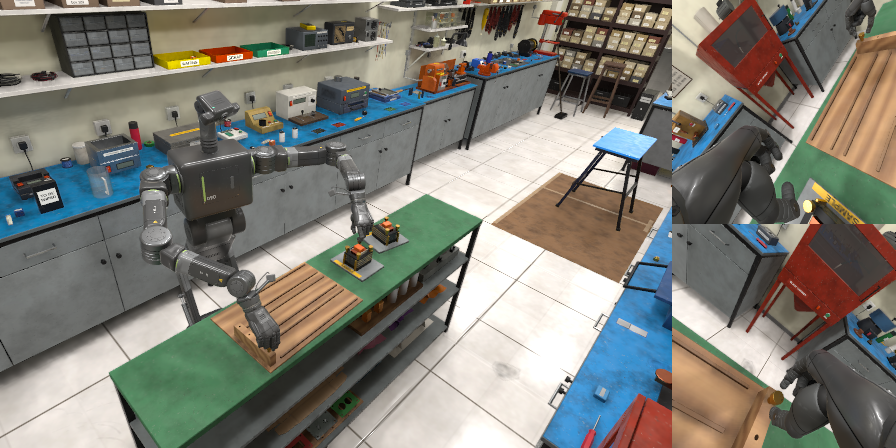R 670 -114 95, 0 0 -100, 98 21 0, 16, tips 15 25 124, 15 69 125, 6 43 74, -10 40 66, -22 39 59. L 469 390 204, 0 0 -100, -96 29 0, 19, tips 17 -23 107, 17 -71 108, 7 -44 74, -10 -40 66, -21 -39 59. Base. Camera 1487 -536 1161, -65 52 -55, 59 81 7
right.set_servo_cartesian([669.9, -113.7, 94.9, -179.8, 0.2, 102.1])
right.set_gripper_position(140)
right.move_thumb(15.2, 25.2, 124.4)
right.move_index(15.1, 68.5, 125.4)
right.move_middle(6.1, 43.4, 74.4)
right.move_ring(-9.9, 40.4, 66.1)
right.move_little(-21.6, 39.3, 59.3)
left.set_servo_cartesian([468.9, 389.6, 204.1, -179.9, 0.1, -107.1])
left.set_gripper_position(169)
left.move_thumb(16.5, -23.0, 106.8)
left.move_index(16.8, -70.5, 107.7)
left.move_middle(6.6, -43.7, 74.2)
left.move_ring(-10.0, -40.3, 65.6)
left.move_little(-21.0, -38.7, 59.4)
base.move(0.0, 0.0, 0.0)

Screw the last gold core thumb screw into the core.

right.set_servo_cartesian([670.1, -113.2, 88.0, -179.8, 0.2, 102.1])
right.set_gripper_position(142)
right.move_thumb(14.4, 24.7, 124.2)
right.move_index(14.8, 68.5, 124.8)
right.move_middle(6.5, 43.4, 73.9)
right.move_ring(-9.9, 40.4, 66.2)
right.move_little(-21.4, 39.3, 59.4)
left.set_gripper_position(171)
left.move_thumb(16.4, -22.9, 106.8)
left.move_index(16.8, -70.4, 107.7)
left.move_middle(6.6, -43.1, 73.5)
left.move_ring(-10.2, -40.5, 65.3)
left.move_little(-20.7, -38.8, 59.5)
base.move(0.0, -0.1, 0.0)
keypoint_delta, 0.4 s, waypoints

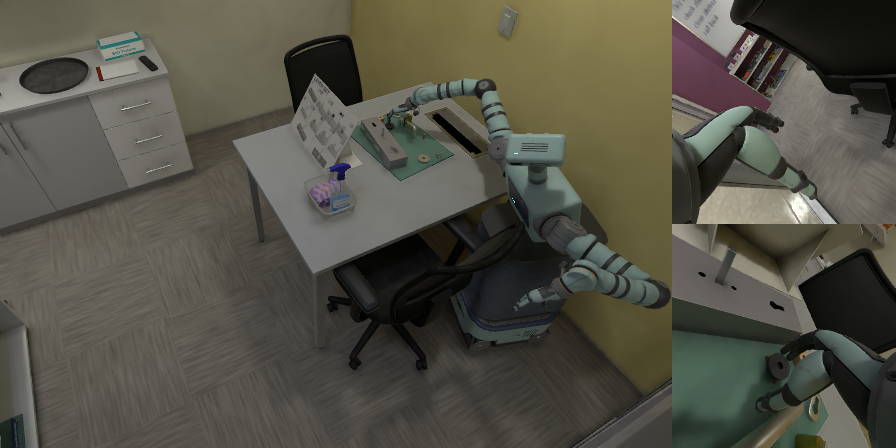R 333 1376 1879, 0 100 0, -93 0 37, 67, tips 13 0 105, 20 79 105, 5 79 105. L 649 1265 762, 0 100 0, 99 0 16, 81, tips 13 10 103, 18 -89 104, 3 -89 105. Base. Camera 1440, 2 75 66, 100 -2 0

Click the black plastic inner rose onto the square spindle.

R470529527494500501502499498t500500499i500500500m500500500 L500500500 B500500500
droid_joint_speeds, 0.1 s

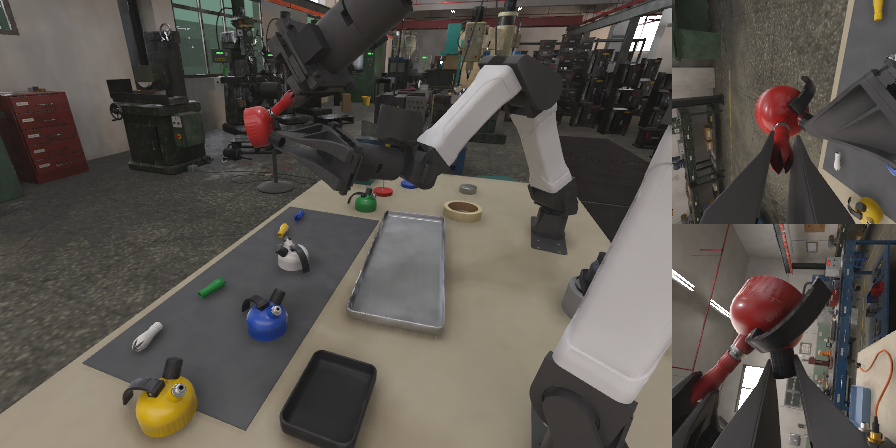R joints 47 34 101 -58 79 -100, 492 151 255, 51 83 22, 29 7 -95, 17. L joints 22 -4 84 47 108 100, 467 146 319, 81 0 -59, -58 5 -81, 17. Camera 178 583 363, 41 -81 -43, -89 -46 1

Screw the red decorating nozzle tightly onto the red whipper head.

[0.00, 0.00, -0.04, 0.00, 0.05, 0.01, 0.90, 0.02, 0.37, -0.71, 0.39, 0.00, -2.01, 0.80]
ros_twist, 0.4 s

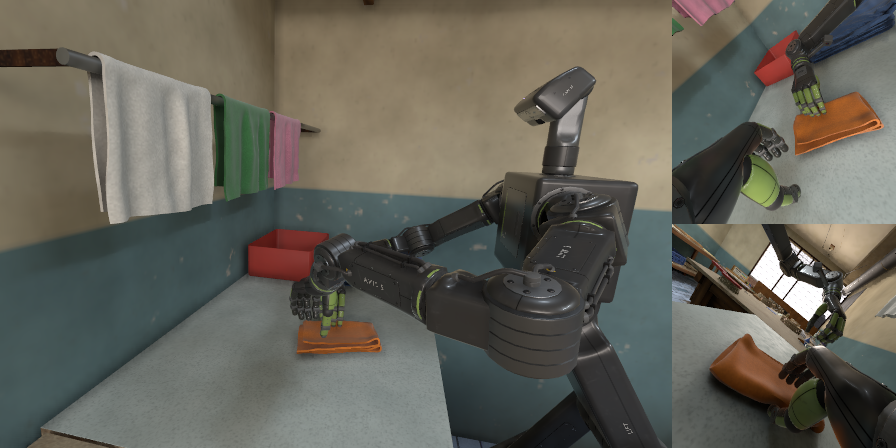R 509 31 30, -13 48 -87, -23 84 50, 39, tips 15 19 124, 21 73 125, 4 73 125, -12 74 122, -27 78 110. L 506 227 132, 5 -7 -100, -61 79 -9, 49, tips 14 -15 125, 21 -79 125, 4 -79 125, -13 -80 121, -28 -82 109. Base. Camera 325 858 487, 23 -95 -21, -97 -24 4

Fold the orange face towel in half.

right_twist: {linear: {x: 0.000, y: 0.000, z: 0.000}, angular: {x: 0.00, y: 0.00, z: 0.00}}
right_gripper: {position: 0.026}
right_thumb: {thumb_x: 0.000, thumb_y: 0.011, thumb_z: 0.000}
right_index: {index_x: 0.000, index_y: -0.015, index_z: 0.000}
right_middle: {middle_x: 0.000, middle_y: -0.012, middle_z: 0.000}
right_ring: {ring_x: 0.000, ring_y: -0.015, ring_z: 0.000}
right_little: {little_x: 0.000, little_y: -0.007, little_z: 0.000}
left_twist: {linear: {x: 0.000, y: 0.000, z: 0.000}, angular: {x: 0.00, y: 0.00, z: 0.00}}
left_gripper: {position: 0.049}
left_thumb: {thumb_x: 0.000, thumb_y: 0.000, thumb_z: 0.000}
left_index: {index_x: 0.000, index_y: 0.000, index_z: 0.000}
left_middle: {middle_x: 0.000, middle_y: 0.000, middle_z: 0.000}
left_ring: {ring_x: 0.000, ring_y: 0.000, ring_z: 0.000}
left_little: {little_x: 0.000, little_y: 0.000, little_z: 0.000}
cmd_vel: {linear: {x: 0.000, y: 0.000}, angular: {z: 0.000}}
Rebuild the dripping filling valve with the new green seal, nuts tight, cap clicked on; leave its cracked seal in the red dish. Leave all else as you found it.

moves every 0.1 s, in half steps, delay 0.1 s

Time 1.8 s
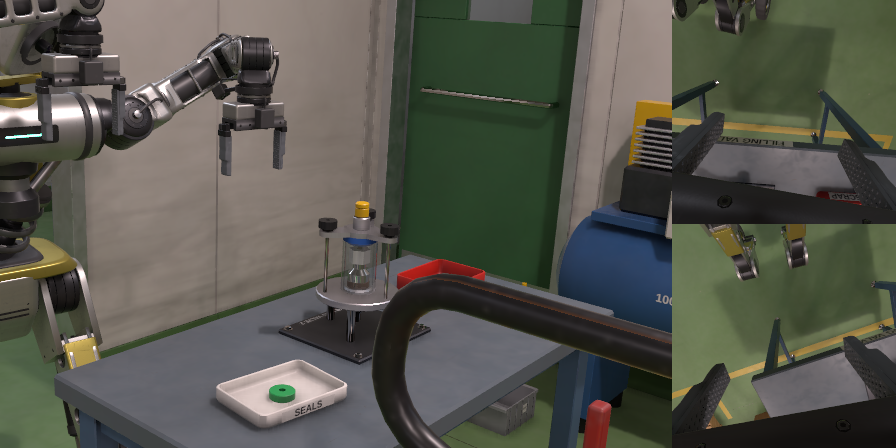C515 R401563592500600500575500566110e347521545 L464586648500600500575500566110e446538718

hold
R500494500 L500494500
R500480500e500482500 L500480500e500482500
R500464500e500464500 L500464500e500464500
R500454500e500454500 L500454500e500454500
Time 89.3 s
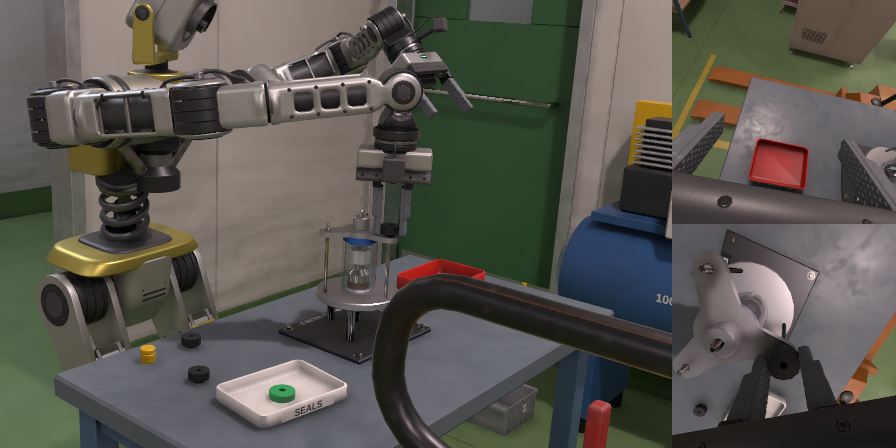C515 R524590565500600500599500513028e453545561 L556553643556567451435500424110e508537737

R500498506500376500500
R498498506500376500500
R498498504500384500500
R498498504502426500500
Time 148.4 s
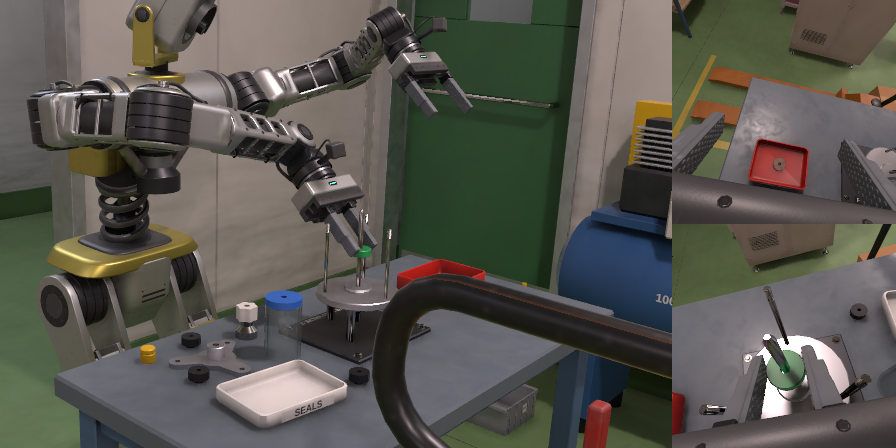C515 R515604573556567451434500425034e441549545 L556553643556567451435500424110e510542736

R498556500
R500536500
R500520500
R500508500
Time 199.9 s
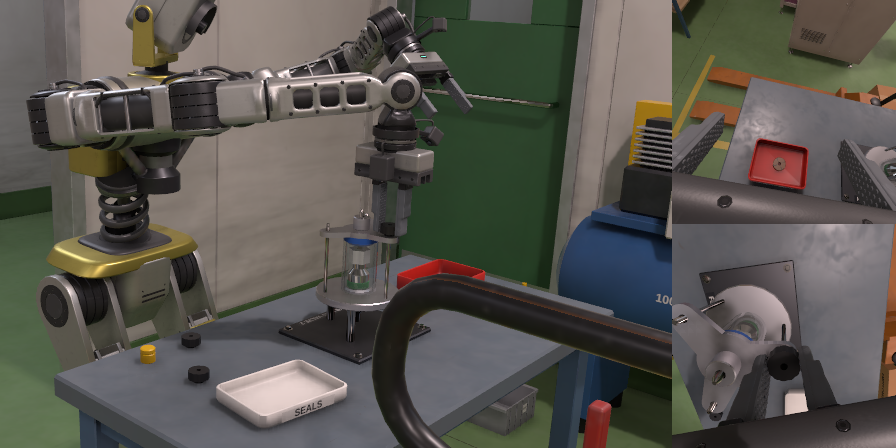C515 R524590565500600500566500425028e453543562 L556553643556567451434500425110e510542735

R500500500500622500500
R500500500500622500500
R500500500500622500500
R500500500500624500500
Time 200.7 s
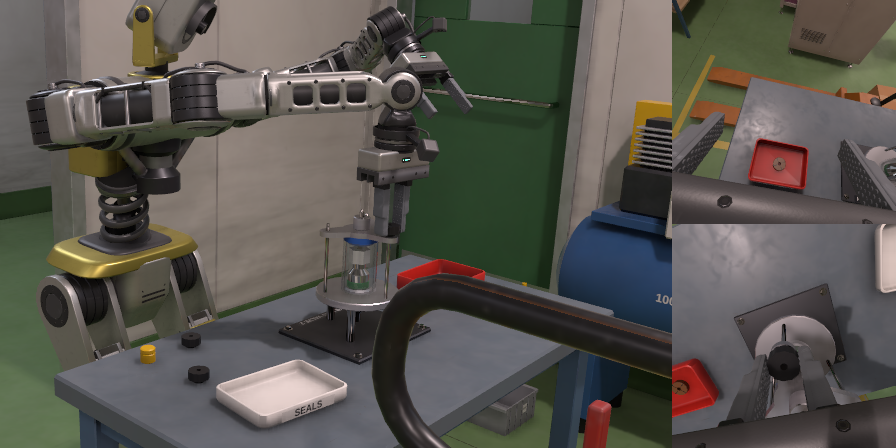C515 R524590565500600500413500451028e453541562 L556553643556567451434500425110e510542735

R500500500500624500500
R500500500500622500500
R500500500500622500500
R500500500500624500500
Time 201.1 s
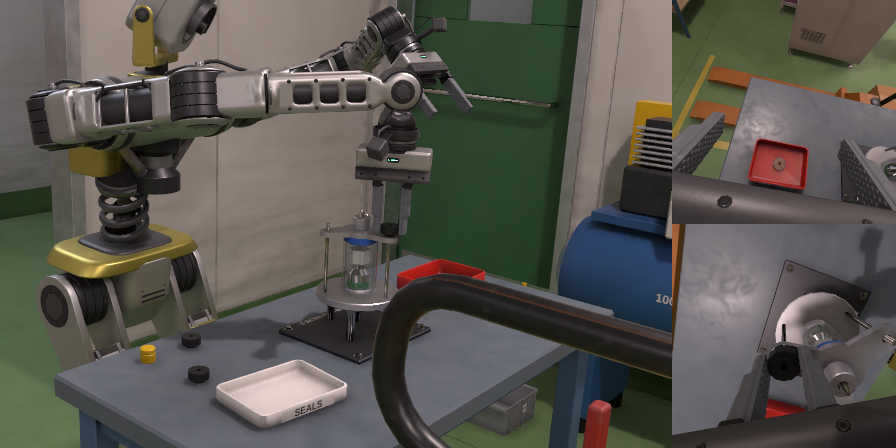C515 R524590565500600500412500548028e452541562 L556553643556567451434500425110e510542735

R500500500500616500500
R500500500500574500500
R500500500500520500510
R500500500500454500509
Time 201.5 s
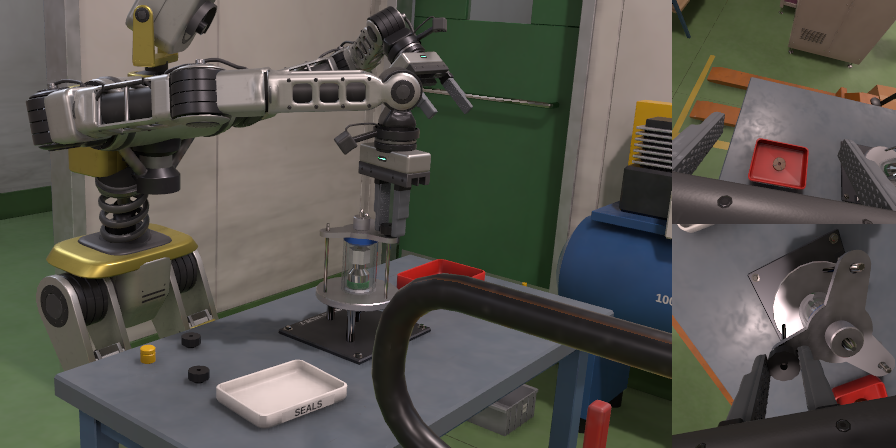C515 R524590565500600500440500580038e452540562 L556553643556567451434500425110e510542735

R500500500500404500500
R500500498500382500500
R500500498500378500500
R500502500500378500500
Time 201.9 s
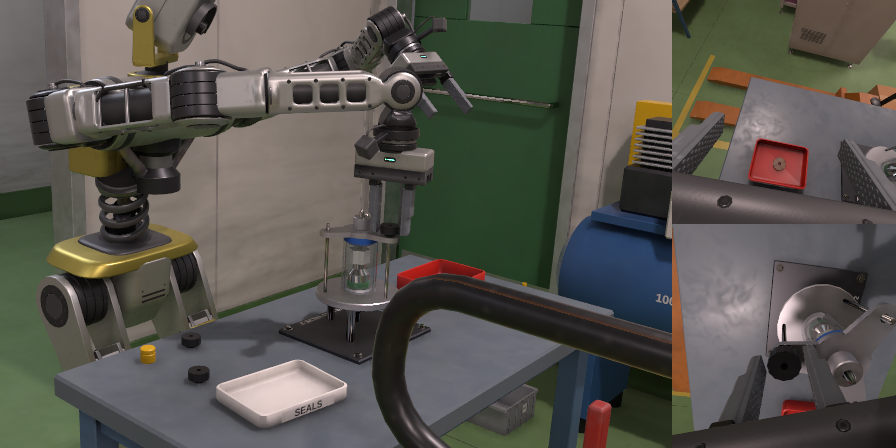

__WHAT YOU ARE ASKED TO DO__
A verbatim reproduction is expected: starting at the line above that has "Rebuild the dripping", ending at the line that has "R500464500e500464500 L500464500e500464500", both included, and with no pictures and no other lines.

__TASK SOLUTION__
Rebuild the dripping filling valve with the new green seal, nuts tight, cap clicked on; leave its cracked seal in the red dish. Leave all else as you found it.

moves every 0.1 s, in half steps, delay 0.1 s

Time 1.8 s
C515 R401563592500600500575500566110e347521545 L464586648500600500575500566110e446538718

hold
R500494500 L500494500
R500480500e500482500 L500480500e500482500
R500464500e500464500 L500464500e500464500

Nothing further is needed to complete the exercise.